Le président bolivien Rodrigo Paz a proclamé, samedi 20 juin, l'état d'exception sur tout le territoire national, mettant fin à plusieurs semaines de tentative de dialogue dans un contexte de mobilisations sociales ininterrompues depuis près de deux mois. Dans une allocution télévisée, il a justifié cette mesure par l'épuisement de « toutes les voies du dialogue », après avoir conclu des accords avec les organisations dont les revendications lui semblaient légitimes et identifié ceux qui, selon lui, recouraient à la violence pour déstabiliser le pays.

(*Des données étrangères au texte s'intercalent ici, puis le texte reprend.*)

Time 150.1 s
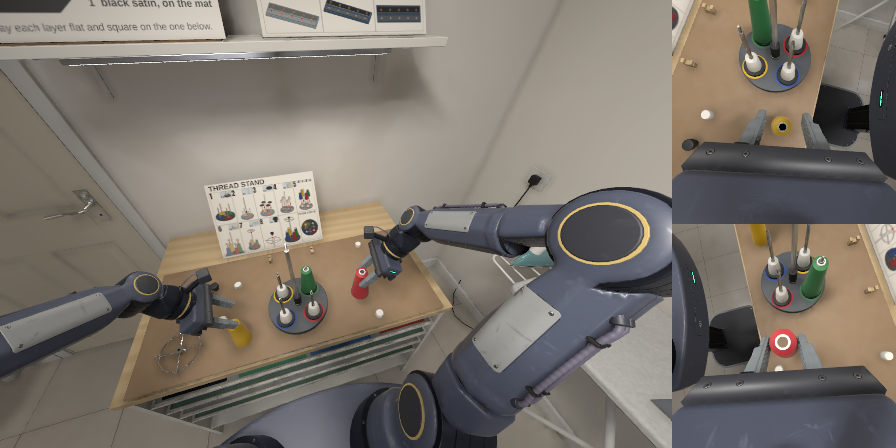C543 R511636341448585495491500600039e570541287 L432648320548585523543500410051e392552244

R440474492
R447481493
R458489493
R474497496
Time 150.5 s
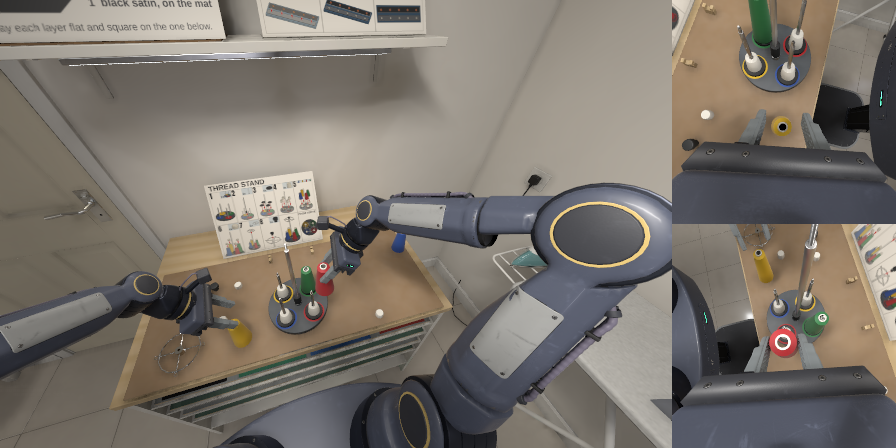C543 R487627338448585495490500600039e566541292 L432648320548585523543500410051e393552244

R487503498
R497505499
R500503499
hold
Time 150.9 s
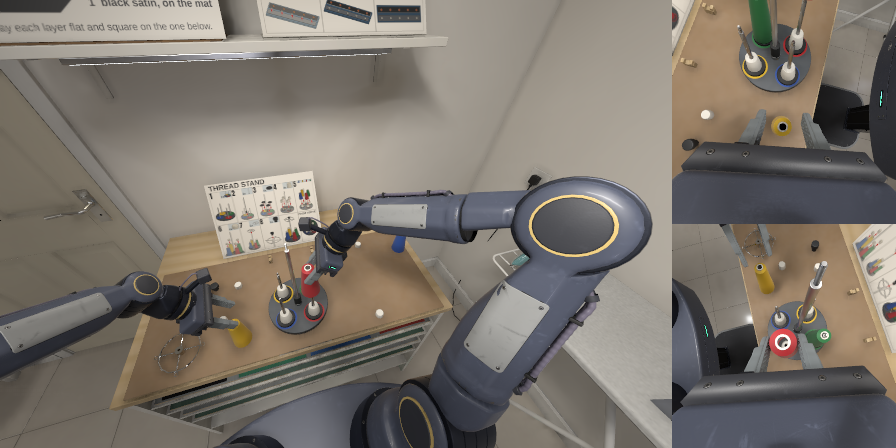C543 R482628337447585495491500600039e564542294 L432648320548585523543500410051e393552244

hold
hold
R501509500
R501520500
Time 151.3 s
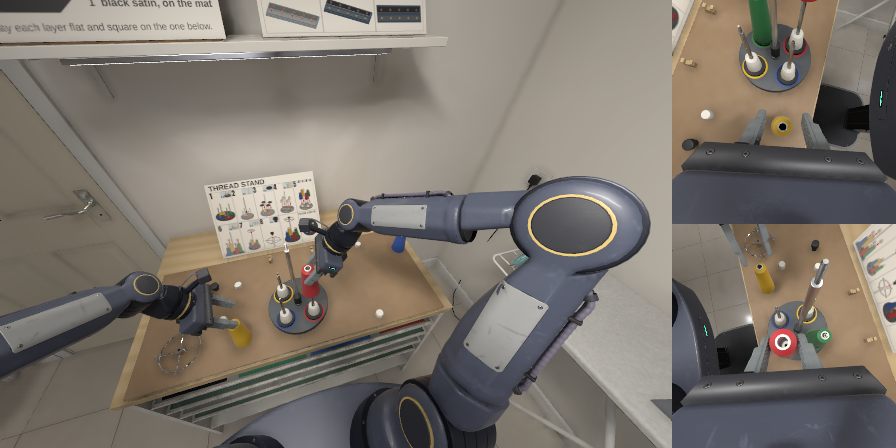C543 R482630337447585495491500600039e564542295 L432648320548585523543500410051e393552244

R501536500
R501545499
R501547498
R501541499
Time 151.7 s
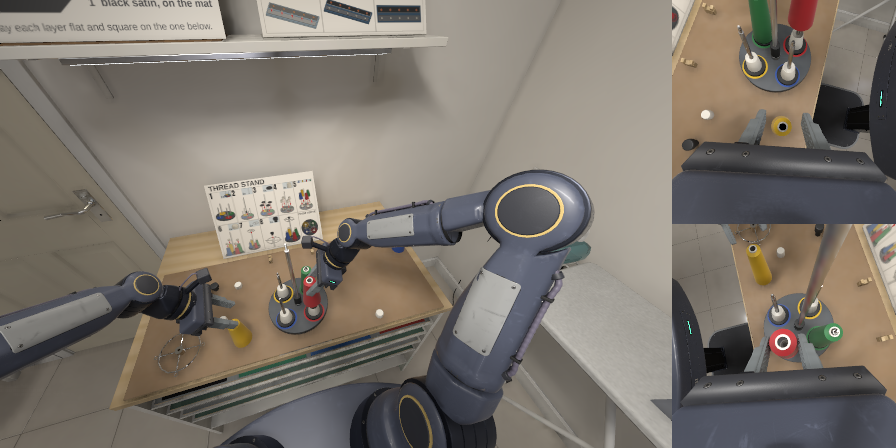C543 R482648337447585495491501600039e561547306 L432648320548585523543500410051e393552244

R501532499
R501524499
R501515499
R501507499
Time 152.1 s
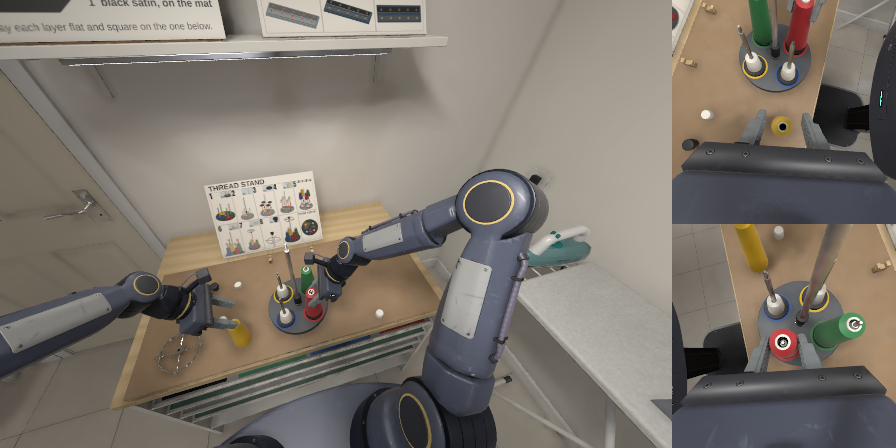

Cette décision intervient alors que la contestation, partie d'une suppression brutale des subventions aux carburants décidée par le gouvernement pour réduire le déficit budgétaire dans un contexte de pénurie de dollars et de négociations avec le Fonds monétaire international, s'est transformée en un mouvement de défiance plus large. Les syndicats réclament désormais des hausses de salaires, la fin des pénuries de carburant et de dollars, ainsi que la démission du président. Plusieurs groupes de protestation, dont beaucoup sont alliés à l'ancien président de gauche Evo Morales, ont coupé des routes stratégiques, bloquant les camions et asphyxiant l'approvisionnement en nourriture, carburant et médicaments de nombreuses régions, y compris de la capitale administrative La Paz.
Un accord signé la veille
Le décret d'exception a été promulgué quelques heures seulement après que le président Paz a annoncé un accord conclu vendredi avec la principale centrale syndicale du pays, la Confédération des travailleurs boliviens (COB). Ce texte prévoyait la levée des mesures de pression de la part de cette organisation. Cependant, d'autres, parmi les mouvements protestataires, ont indiqué qu'ils maintenaient leur mobilisation.
Le recours à l'état d'exception élargit les prérogatives constitutionnelles de l'exécutif pour rétablir l'ordre, en particulier en autorisant l'envoi des forces armées pour dégager les barrages routiers. Cette mesure intervient après plus de six semaines de protestations et de blocages qui ont gravement entravé la vie économique du pays andin.